Dr Mick Kennedy, then a NSW Police detective from the elite NSW State Drugs Crime Commission, had been raising the alarm bells about corrupt AFP police officers for years only to become a target himself.
He was charged and convicted of making false claims about AFP corruption.
His claims, which included AFP officer Detective Sergeant Alan Taciak was corrupt, were later proved true.
Taciak rolled over during the Wood Royal Commission into NSW Police and named 78 other AFP cops that he claimed were also on the take.
Dr Kennedy, who continued his police career and then left for a career in academia, was never formally exonerated.
After sensational revelations by Taciak that he was part of the problem in the drug unit, the federal government ordered an inquiry headed by Sydney barrister Ian Harrison QC.
It pieced together the trail of corruption of some officers that began when the Customs Narcotics Bureau merged with the newly formed AFP in 1979.
Dozens of officers with affiliations to the AFP drug unit in Sydney, the joint drugs taskforce and the old narcotics bureau were named in that inquiry.
The report was classified, but the Commonwealth Ombudsman was called on to implement the Harrison inquiry’s recommendations.

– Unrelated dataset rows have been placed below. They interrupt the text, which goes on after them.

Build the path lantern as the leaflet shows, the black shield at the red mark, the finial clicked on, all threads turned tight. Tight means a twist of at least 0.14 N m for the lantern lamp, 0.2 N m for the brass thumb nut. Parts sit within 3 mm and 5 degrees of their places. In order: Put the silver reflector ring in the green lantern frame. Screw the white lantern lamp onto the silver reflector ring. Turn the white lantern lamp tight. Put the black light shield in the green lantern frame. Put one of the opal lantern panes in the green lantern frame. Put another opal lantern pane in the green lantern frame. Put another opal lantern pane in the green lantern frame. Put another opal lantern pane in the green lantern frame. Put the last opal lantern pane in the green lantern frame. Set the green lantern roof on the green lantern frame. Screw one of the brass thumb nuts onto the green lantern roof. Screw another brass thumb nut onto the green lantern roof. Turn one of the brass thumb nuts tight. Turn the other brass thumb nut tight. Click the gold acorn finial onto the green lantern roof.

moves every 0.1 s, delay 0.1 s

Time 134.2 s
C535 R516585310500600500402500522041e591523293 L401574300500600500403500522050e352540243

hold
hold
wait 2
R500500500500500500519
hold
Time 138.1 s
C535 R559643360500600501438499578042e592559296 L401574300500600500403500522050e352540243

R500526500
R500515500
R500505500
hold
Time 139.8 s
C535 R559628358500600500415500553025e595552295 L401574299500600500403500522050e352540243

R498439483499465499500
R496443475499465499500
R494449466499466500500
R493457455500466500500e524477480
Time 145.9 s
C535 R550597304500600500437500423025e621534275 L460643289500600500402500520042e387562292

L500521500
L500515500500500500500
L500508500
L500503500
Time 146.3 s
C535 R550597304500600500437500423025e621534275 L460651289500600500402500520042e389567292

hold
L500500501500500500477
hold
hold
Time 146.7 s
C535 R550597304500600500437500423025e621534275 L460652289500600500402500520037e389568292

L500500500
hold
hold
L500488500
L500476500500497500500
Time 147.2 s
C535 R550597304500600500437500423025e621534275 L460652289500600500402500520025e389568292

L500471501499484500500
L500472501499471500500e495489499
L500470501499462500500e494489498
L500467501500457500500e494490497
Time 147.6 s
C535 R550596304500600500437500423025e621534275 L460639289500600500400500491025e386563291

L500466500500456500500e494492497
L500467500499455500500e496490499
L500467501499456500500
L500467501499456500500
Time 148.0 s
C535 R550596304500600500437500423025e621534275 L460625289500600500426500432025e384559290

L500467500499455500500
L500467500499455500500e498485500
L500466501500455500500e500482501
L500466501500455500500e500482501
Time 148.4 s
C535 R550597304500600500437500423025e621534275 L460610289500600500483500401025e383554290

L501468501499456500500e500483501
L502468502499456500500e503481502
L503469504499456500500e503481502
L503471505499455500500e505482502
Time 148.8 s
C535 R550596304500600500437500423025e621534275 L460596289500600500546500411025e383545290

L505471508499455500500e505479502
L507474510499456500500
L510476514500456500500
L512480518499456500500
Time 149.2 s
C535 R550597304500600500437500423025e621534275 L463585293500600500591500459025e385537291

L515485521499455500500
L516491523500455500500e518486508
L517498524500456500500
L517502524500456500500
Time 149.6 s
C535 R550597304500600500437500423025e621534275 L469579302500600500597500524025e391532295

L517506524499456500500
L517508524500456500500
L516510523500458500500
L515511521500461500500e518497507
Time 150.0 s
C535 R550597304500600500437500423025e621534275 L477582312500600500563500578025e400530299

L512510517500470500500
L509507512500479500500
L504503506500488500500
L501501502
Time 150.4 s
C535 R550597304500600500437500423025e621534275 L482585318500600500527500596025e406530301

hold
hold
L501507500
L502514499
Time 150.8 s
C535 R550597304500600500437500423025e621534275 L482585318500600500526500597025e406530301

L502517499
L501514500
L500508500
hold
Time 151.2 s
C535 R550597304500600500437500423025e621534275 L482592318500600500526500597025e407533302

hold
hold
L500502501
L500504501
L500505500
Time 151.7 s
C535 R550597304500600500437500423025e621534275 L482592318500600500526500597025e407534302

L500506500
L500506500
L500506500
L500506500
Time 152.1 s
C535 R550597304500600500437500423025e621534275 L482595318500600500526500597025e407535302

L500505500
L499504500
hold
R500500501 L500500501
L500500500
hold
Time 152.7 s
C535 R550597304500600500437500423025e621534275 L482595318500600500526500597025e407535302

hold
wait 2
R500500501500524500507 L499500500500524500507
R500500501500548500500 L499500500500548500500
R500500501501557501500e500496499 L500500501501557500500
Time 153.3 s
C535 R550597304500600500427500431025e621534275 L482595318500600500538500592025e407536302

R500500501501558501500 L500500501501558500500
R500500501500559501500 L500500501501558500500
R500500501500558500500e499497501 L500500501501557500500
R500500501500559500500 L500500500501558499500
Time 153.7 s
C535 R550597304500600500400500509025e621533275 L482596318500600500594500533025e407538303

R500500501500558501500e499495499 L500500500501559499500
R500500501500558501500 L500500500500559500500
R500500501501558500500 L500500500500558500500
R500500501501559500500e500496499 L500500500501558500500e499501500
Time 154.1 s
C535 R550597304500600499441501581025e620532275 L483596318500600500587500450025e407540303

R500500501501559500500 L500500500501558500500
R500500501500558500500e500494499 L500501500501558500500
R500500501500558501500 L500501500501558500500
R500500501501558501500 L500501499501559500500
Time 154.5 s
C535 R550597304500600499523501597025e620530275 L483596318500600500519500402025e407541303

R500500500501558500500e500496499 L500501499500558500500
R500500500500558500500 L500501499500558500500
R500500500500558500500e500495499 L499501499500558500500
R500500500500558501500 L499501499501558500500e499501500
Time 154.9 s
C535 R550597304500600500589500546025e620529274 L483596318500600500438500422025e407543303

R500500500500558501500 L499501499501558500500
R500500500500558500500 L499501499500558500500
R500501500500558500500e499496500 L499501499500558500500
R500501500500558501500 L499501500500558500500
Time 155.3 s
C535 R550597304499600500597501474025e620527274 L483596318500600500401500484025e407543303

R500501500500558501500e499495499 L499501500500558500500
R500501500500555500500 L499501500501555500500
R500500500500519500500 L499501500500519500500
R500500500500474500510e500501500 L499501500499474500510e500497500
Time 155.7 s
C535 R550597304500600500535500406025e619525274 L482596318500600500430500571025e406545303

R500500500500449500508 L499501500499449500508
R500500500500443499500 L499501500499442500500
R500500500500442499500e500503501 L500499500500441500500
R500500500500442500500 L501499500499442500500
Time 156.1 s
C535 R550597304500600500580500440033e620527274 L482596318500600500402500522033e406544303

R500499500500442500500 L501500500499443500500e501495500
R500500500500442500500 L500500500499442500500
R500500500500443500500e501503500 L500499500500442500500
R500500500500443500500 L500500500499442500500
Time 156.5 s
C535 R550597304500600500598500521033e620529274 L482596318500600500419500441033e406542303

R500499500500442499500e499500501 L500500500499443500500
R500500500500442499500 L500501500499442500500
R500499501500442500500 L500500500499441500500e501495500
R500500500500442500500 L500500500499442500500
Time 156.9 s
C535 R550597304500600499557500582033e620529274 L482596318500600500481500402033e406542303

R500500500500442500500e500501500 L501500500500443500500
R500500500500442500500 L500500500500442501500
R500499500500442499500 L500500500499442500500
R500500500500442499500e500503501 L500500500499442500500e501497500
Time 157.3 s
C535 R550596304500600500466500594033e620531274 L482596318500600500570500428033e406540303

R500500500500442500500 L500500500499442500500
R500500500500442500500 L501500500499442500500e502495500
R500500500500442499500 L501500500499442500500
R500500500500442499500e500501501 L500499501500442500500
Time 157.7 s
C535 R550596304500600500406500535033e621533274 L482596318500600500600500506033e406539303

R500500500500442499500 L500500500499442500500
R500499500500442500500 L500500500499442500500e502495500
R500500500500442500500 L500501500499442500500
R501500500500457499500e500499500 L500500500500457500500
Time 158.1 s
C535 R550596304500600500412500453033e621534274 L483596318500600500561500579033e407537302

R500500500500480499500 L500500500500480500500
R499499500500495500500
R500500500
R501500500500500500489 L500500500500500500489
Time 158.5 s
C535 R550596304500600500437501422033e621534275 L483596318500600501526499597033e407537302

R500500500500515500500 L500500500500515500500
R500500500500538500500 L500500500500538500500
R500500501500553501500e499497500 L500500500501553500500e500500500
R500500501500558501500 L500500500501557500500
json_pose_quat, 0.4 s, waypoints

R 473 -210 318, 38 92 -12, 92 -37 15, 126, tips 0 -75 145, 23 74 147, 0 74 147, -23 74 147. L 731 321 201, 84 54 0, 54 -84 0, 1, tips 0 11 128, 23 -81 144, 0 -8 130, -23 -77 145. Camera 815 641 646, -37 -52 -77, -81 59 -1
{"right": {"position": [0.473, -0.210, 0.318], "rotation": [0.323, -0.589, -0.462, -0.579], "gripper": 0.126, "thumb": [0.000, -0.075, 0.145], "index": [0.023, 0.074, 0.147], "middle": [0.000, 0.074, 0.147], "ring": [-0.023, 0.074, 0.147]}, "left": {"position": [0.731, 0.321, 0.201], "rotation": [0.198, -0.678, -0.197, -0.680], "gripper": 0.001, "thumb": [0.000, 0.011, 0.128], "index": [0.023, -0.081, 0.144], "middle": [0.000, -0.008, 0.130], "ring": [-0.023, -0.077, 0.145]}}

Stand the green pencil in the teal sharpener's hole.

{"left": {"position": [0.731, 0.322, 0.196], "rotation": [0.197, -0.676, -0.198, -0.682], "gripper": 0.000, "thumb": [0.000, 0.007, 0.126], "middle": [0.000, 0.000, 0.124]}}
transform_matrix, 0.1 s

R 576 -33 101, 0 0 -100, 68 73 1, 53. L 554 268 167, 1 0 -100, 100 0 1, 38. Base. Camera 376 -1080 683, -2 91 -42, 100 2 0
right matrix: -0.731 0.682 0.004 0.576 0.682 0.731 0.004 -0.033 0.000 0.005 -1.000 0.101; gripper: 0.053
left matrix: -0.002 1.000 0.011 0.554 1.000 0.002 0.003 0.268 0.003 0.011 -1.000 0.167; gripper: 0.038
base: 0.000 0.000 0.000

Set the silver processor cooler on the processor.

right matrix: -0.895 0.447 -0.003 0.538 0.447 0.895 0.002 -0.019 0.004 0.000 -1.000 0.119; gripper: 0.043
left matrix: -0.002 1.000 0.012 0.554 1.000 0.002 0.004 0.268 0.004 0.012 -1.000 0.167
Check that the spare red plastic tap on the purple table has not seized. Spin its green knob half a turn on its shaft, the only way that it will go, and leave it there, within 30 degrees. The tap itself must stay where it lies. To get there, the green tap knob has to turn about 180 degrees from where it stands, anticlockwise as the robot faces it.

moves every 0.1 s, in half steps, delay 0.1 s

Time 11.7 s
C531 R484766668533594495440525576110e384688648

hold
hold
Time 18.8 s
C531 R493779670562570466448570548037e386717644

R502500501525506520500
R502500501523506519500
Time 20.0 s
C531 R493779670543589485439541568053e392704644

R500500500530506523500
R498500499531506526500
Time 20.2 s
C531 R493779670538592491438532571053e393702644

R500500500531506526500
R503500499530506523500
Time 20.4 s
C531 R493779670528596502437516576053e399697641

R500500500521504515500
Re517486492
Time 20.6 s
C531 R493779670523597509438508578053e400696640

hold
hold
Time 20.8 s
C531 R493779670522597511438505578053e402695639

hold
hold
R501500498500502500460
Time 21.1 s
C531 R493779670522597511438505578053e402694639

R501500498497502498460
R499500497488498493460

The Ombudsman’s office said in its annual report for 1996-97 that seven AFP officers were sacked and a number of others were being investigated.
A subsequent report said further investigations took place but the results were never publicly revealed. What is known is many others within the AFP were allowed to leave with golden handshakes.
Another then AFP agent, Wayne Sievers, who had been working in the AFP’s infamous Sydney Drug Unit for six years, had also unsuccessfully tried to blow the whistle on what was happening,
Similarly, warnings from former AFP internal affairs officer Ray Cooper, who died a year ago,
Cooper was investigating corrupt cops in Sydney in the late 1980s and had reported Standen to his superiors. However, he never heard any more.
Cooper until his death consistently called for a major investigation into the AFP.
In one of his last interviews after revelations of yet another AFP corruption scandal, this time involving a string of Australian Protective Service Officers, he said it is only when there is outside pressure that things come out.
“What has happened in the AFP is that it has become more like a military organisation – where you cover up rather than admit anything,” he said.
“That is not the way police can survive long term, because sooner or later the cover-up becomes bigger than the original event.
“The Harrison inquiry was just a desktop review. It did not get into the real issues of corrupt police.
“We were told then to shut up … it sounds like it has not changed much.”
In a statement on Sunday night, the AFP declared there was no open investigation into the Winchester matter and “no recent” review.
“Our thoughts are always with the Winchester family,” a spokesperson said.
Despite the AFP’s own intelligence and reports on the ‘ndrangheta referencing the Italian Mafia and the Winchester case including reports from Italian counterparts, the spokesperson said there “is no evidence to suggest Italian organised crime was responsible for the death of one of our own”.